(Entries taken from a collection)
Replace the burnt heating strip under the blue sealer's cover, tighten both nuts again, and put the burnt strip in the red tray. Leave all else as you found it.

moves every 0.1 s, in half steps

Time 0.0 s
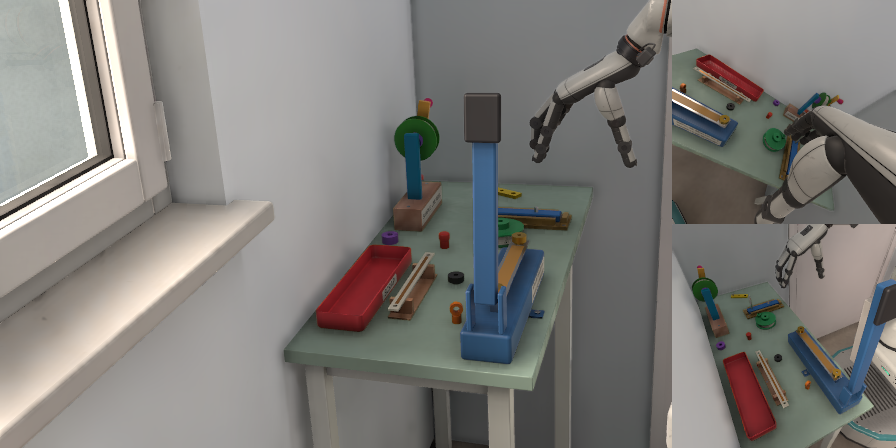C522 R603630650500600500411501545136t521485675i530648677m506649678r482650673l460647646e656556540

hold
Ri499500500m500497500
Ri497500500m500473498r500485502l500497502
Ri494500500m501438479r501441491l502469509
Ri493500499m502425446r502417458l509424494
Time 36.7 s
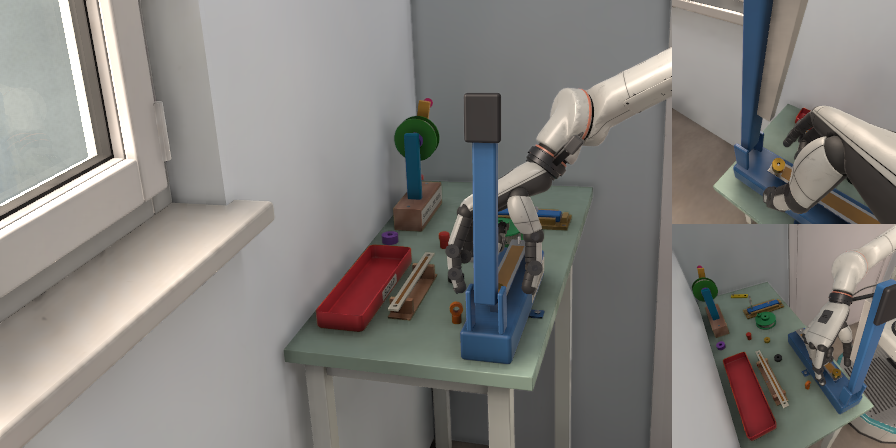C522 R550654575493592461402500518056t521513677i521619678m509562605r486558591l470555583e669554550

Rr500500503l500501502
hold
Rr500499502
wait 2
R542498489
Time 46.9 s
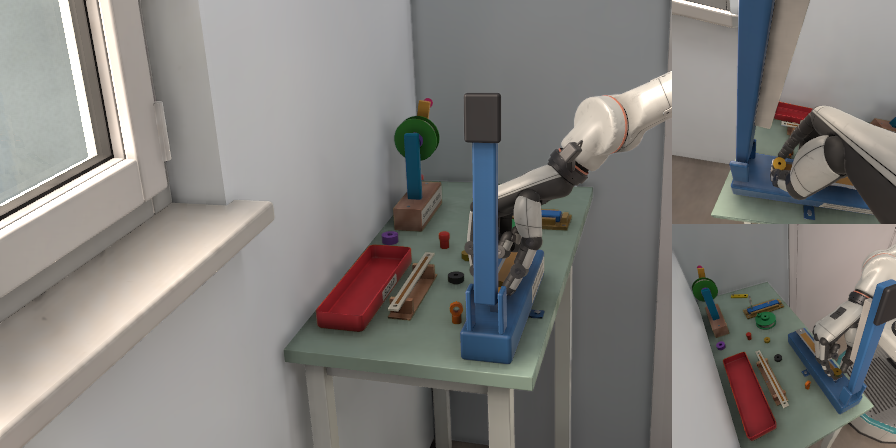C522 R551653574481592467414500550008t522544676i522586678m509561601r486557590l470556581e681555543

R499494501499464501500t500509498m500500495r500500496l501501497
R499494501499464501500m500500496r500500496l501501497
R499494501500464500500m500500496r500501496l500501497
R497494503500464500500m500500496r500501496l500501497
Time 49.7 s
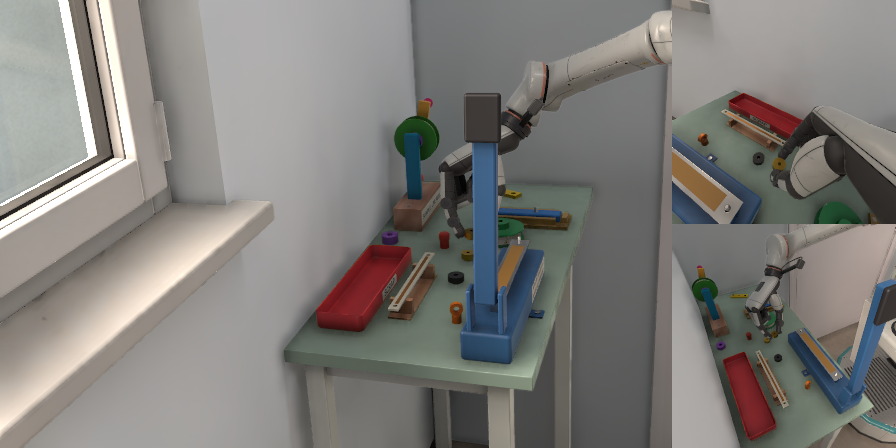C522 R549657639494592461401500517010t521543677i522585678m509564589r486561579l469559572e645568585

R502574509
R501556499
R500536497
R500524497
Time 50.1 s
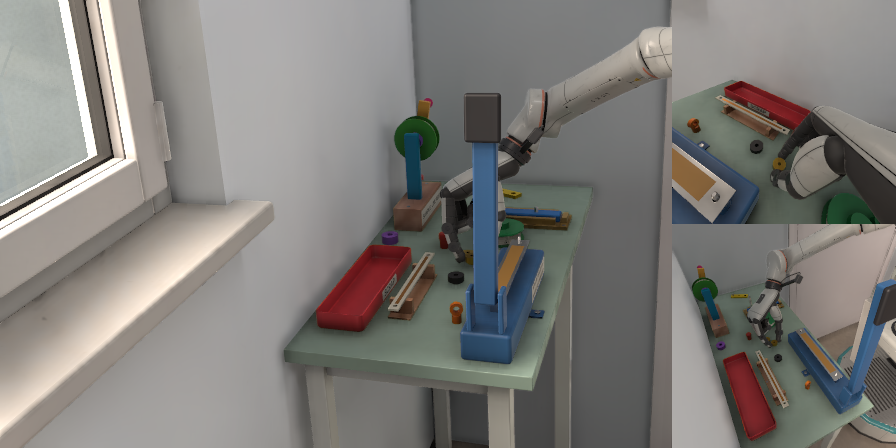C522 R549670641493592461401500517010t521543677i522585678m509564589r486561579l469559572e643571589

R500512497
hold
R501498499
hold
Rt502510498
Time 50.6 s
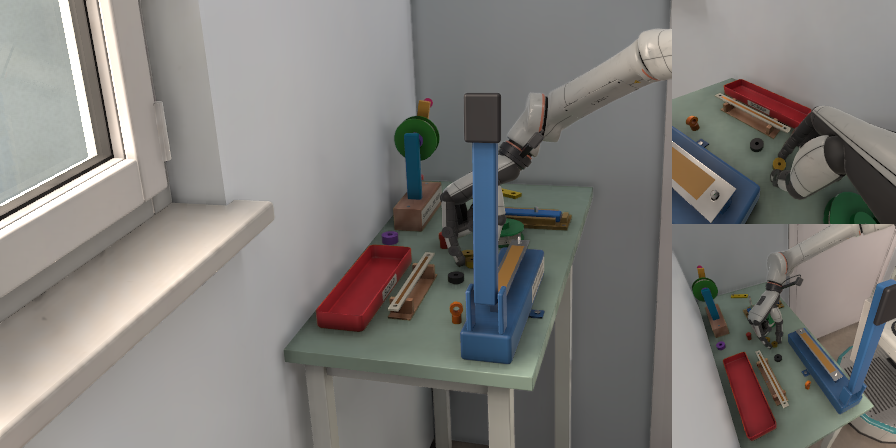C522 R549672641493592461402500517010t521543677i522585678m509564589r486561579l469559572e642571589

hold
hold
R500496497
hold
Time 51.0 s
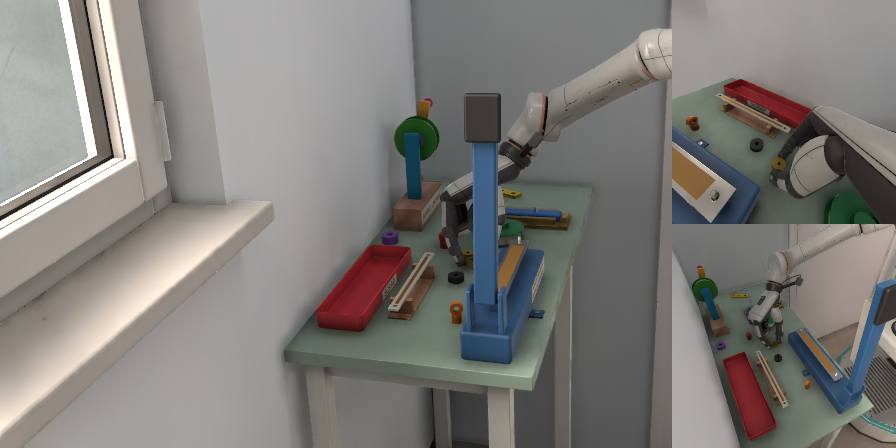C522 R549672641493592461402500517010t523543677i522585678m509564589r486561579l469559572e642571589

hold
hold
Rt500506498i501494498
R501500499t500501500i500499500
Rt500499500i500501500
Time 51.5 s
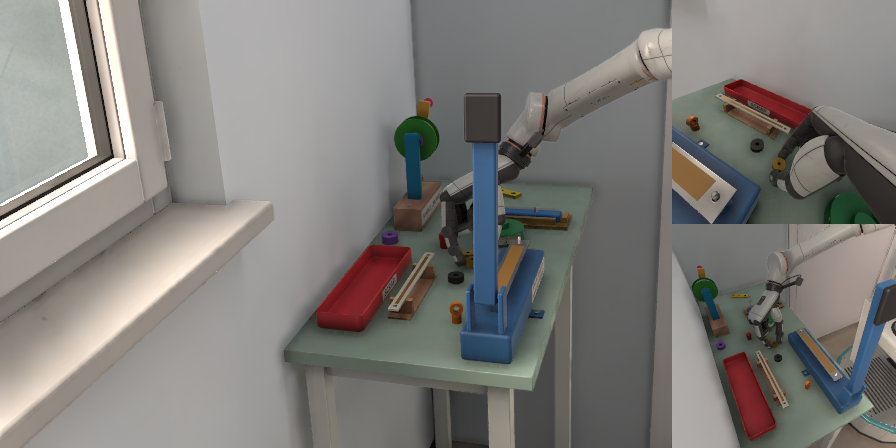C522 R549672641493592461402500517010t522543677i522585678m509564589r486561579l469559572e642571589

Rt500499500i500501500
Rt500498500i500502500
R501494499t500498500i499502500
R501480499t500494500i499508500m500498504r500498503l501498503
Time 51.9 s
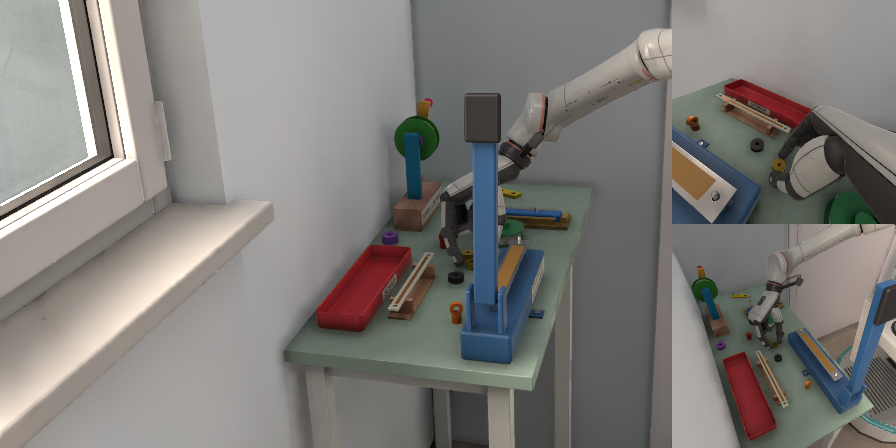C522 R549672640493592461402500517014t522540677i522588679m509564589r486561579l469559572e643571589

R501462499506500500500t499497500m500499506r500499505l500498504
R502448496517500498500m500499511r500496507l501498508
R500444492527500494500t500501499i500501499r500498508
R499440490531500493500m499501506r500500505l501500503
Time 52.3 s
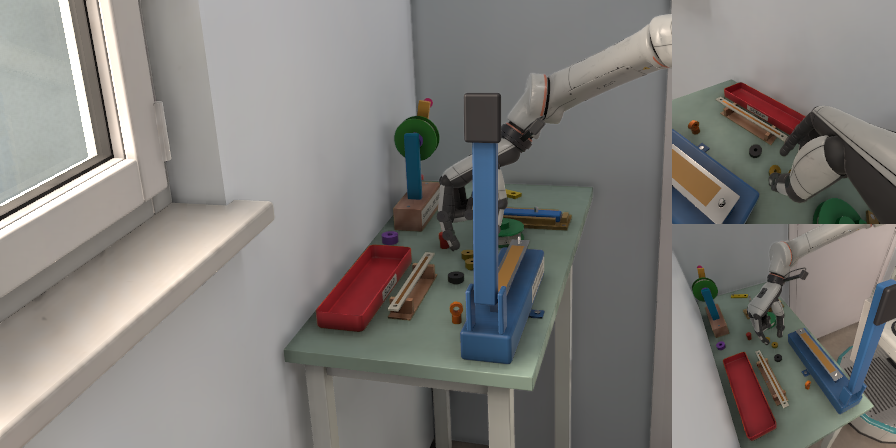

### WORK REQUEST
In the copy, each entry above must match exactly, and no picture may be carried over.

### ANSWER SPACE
Replace the burnt heating strip under the blue sealer's cover, tighten both nuts again, and put the burnt strip in the red tray. Leave all else as you found it.

moves every 0.1 s, in half steps

Time 0.0 s
C522 R603630650500600500411501545136t521485675i530648677m506649678r482650673l460647646e656556540

hold
Ri499500500m500497500
Ri497500500m500473498r500485502l500497502
Ri494500500m501438479r501441491l502469509
Ri493500499m502425446r502417458l509424494
Time 36.7 s
C522 R550654575493592461402500518056t521513677i521619678m509562605r486558591l470555583e669554550

Rr500500503l500501502
hold
Rr500499502
wait 2
R542498489
Time 46.9 s
C522 R551653574481592467414500550008t522544676i522586678m509561601r486557590l470556581e681555543

R499494501499464501500t500509498m500500495r500500496l501501497
R499494501499464501500m500500496r500500496l501501497
R499494501500464500500m500500496r500501496l500501497
R497494503500464500500m500500496r500501496l500501497
Time 49.7 s
C522 R549657639494592461401500517010t521543677i522585678m509564589r486561579l469559572e645568585

R502574509
R501556499
R500536497
R500524497
Time 50.1 s
C522 R549670641493592461401500517010t521543677i522585678m509564589r486561579l469559572e643571589

R500512497
hold
R501498499
hold
Rt502510498
Time 50.6 s
C522 R549672641493592461402500517010t521543677i522585678m509564589r486561579l469559572e642571589

hold
hold
R500496497
hold
Time 51.0 s
C522 R549672641493592461402500517010t523543677i522585678m509564589r486561579l469559572e642571589

hold
hold
Rt500506498i501494498
R501500499t500501500i500499500
Rt500499500i500501500
Time 51.5 s
C522 R549672641493592461402500517010t522543677i522585678m509564589r486561579l469559572e642571589

Rt500499500i500501500
Rt500498500i500502500
R501494499t500498500i499502500
R501480499t500494500i499508500m500498504r500498503l501498503
Time 51.9 s
C522 R549672640493592461402500517014t522540677i522588679m509564589r486561579l469559572e643571589

R501462499506500500500t499497500m500499506r500499505l500498504
R502448496517500498500m500499511r500496507l501498508
R500444492527500494500t500501499i500501499r500498508
R499440490531500493500m499501506r500500505l501500503
Time 52.3 s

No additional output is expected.